Acute kidney injury (AKI) affects nearly half of children with severe malaria and increases the risk of adverse outcomes such as death and poor cognitive function. The pathogenesis and predictors of malaria-associated acute kidney injury (MAKI) are not fully described. This study aims to determine the clinical, immune, and genetic correlates of risk to AKI in Zambian children admitted with malaria. In addition, we intend to assess a modified renal angina index (mRAI), kidney injury molecule-1 (KIM-1), neutrophil gelatinase-associated lipocalin (NGAL), and soluble urokinase receptor (suPAR), when done on the first day of admission, for the ability to predict AKI two days later (day 3) in children admitted with malaria.

Methods

This is an unmatched case-control study with a nested prospective observational study. A case-to-control ratio of 1:1 is used and 380 children with malaria and aged less than 16 years are being recruited from two hospitals in Zambia. Eligible children are recruited after obtaining written informed consent.

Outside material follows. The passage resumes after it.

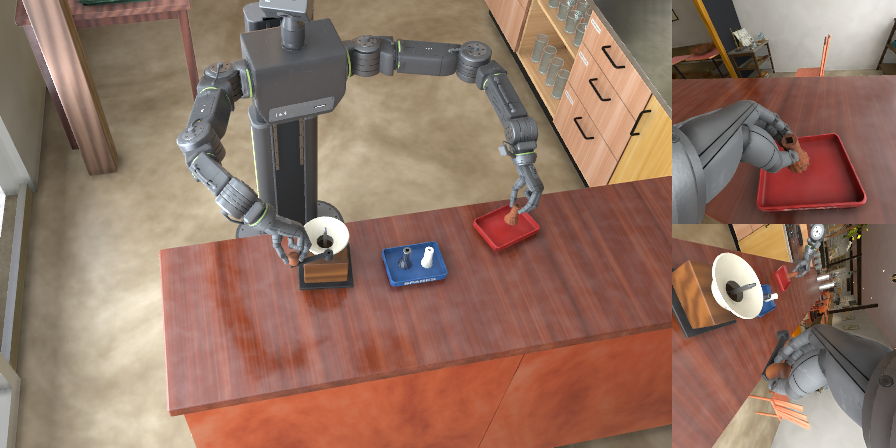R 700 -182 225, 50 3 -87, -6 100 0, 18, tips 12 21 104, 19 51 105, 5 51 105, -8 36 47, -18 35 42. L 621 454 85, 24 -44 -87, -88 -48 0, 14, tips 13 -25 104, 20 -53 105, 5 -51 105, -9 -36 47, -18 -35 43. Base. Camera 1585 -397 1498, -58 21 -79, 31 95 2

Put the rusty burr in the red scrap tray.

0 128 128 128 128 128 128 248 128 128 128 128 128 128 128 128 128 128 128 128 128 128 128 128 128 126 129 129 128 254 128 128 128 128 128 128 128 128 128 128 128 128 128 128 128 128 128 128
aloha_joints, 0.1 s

Recruitment occurs during the malaria season and began on 6th March 2024 and will continue until July 2025. AKI is defined using the 2012 KIDGO AKI creatinine criteria, and cases are defined as children admitted with malaria who develop AKI within 72 hours of admission, while controls are children admitted with malaria but with no AKI. Serum creatinine is collected on Day 1 within 24 hours of admission, on Day 3 and then again on discharge or day 7, whichever comes sooner. Baseline biomarker concentrations will be determined using the Luminex multiplex Elisa system or high-sensitivity ELISA. SPSS version 29 will be used for data analysis. Descriptive statistics and inferential statistical tests will be run as appropriate. A p ≤ 0.05 will be considered as significant. The sensitivity, specificity, and estimates of the area under the curve (AUC) for the renal angina score will be determined.